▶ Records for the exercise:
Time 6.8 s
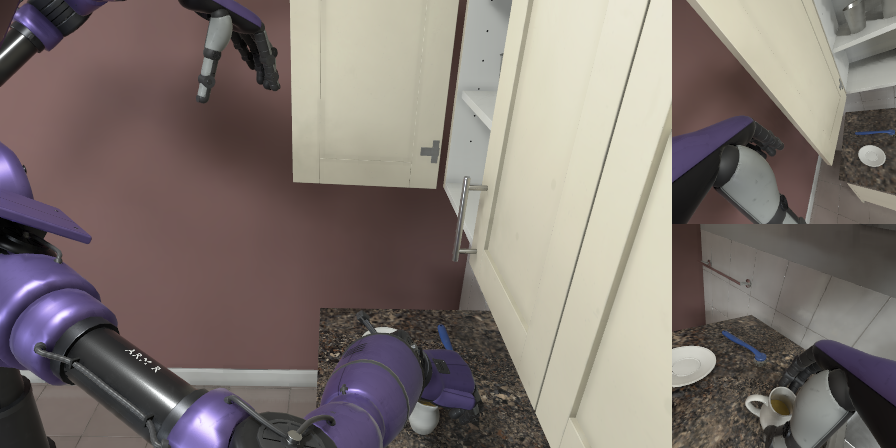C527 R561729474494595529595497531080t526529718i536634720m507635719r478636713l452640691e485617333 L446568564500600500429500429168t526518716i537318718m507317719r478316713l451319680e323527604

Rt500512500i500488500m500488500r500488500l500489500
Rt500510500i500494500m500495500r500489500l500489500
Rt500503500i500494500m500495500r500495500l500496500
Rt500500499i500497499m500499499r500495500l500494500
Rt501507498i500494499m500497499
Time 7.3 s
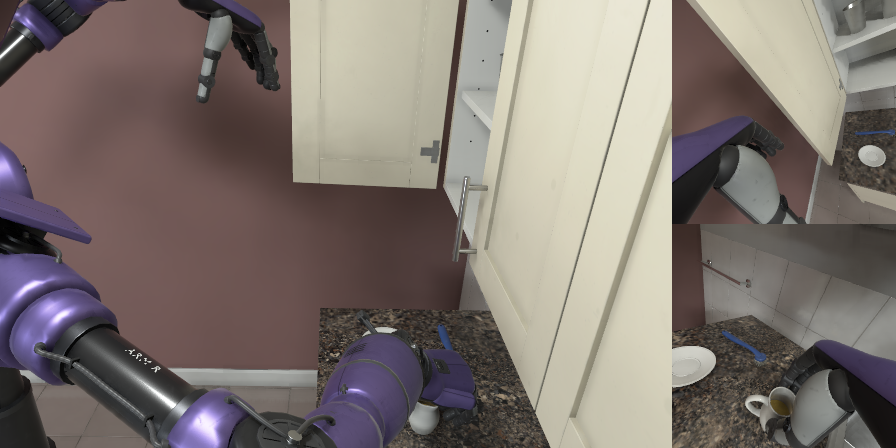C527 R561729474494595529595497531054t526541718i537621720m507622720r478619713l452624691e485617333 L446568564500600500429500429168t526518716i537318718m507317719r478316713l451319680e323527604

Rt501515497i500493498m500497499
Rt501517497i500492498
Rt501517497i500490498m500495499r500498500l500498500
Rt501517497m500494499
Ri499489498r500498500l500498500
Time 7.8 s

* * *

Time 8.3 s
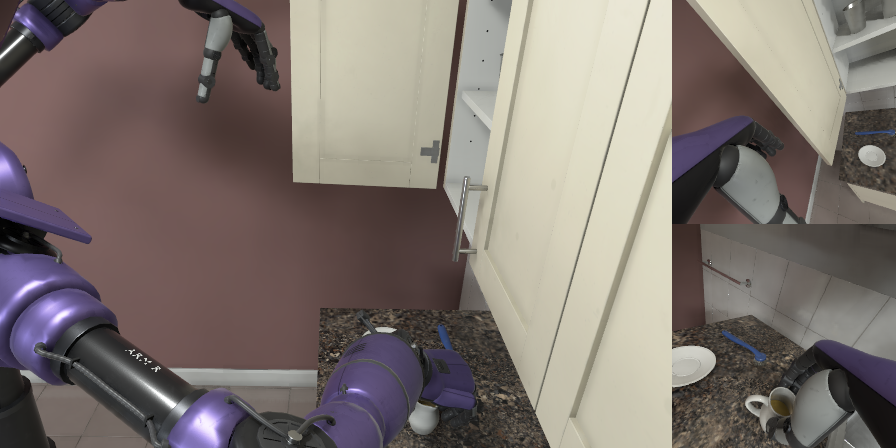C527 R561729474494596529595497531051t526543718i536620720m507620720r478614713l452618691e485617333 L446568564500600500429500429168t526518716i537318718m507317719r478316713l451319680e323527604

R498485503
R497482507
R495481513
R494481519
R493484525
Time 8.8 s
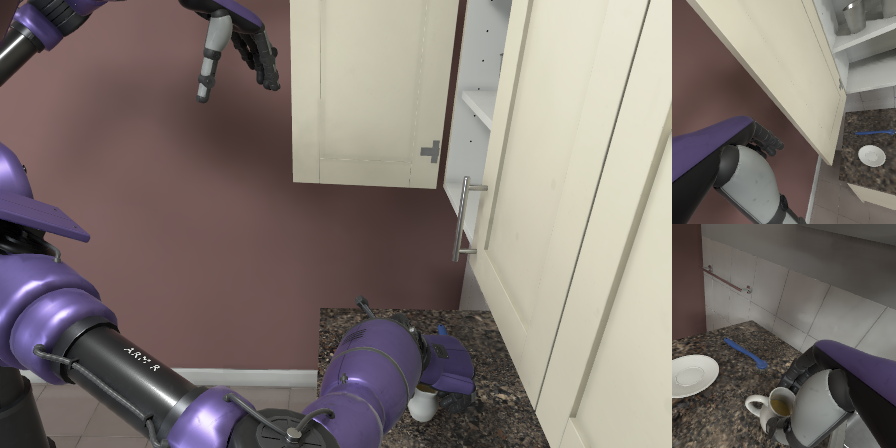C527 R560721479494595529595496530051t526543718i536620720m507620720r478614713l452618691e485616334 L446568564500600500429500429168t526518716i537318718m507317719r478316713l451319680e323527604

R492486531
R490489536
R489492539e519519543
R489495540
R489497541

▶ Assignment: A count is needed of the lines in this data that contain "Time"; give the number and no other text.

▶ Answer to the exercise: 5